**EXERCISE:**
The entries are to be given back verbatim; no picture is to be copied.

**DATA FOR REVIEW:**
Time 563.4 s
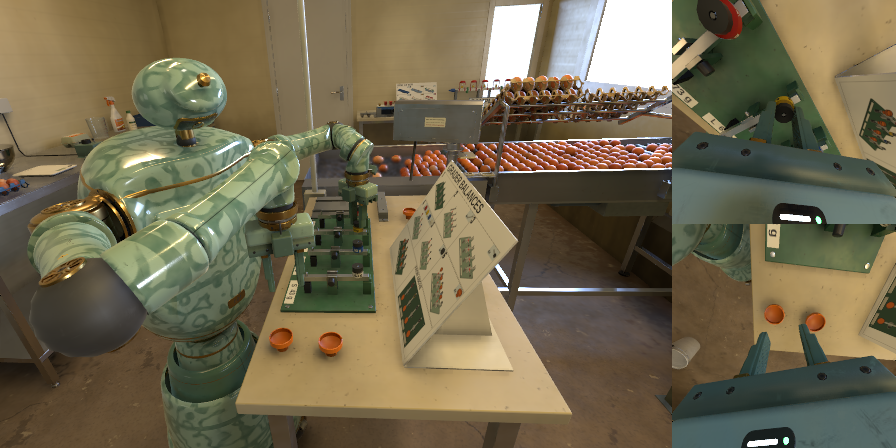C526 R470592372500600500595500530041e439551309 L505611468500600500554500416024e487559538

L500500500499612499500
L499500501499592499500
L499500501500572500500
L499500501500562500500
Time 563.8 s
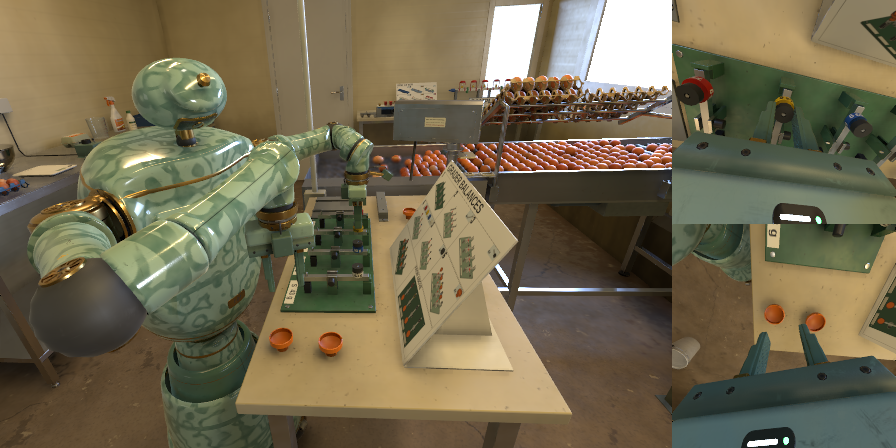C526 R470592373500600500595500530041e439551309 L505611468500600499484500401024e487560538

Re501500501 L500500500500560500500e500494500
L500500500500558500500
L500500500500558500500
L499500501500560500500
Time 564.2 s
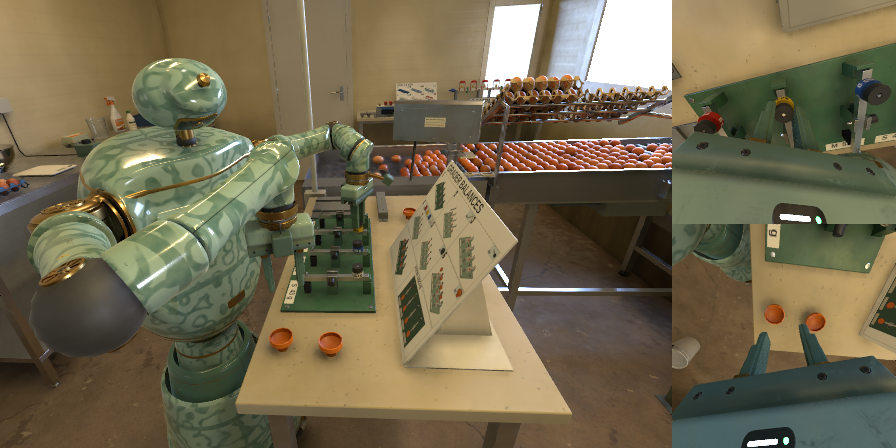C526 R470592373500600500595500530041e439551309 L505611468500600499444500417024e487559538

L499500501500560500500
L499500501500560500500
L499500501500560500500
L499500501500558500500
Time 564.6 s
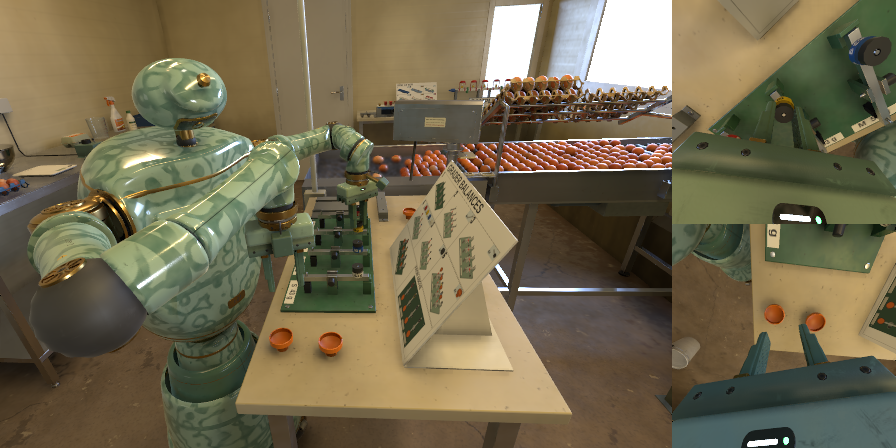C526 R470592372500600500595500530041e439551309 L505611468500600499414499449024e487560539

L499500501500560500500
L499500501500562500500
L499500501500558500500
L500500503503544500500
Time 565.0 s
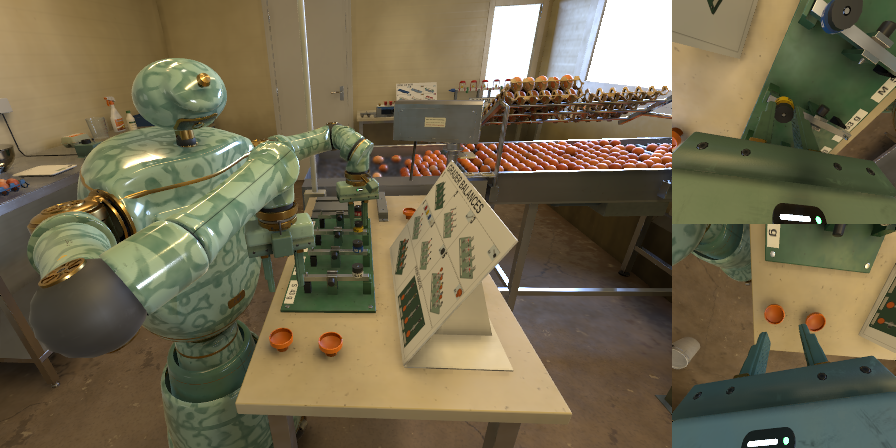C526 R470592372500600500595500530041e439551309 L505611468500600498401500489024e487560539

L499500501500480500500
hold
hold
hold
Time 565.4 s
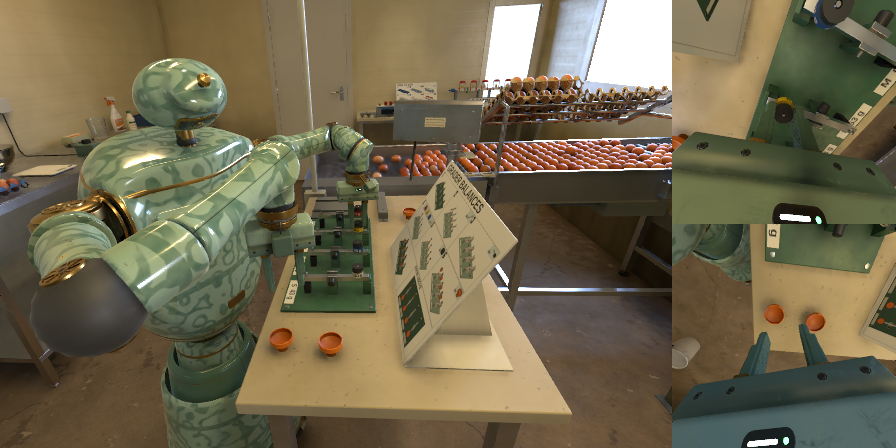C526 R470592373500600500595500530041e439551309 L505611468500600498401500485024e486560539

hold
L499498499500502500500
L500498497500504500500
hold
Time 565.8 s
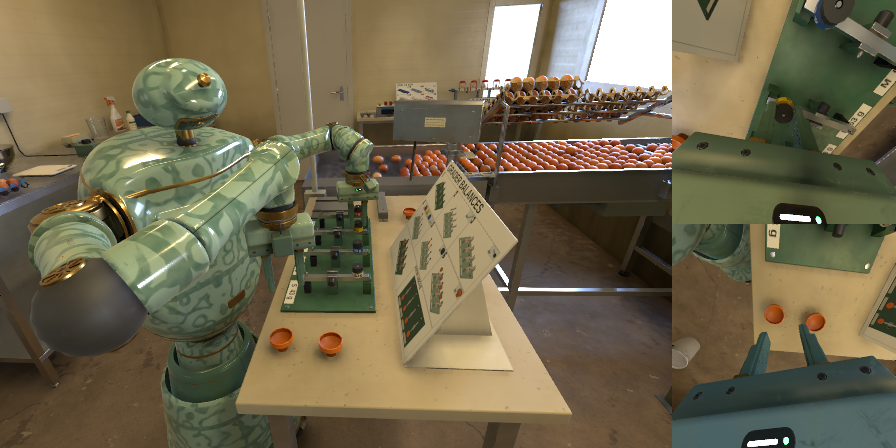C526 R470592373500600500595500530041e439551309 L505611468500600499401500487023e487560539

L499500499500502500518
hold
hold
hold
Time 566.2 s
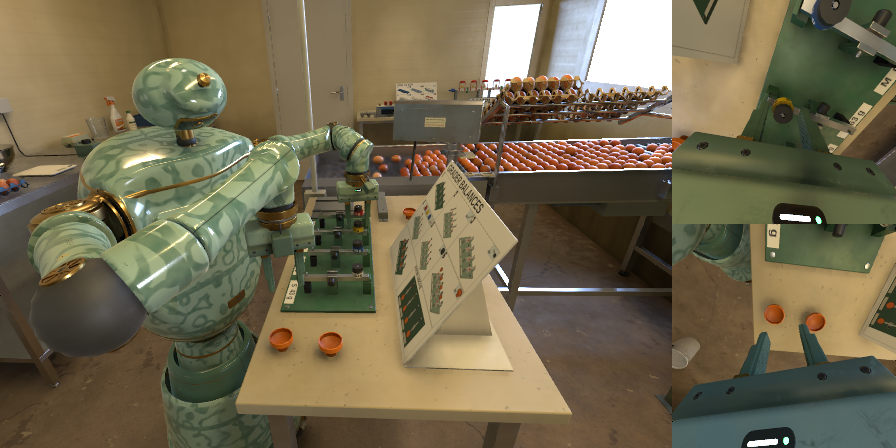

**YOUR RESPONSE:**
Time 563.4 s
C526 R470592372500600500595500530041e439551309 L505611468500600500554500416024e487559538

L500500500499612499500
L499500501499592499500
L499500501500572500500
L499500501500562500500
Time 563.8 s
C526 R470592373500600500595500530041e439551309 L505611468500600499484500401024e487560538

Re501500501 L500500500500560500500e500494500
L500500500500558500500
L500500500500558500500
L499500501500560500500
Time 564.2 s
C526 R470592373500600500595500530041e439551309 L505611468500600499444500417024e487559538

L499500501500560500500
L499500501500560500500
L499500501500560500500
L499500501500558500500
Time 564.6 s
C526 R470592372500600500595500530041e439551309 L505611468500600499414499449024e487560539

L499500501500560500500
L499500501500562500500
L499500501500558500500
L500500503503544500500
Time 565.0 s
C526 R470592372500600500595500530041e439551309 L505611468500600498401500489024e487560539

L499500501500480500500
hold
hold
hold
Time 565.4 s
C526 R470592373500600500595500530041e439551309 L505611468500600498401500485024e486560539

hold
L499498499500502500500
L500498497500504500500
hold
Time 565.8 s
C526 R470592373500600500595500530041e439551309 L505611468500600499401500487023e487560539

L499500499500502500518
hold
hold
hold
Time 566.2 s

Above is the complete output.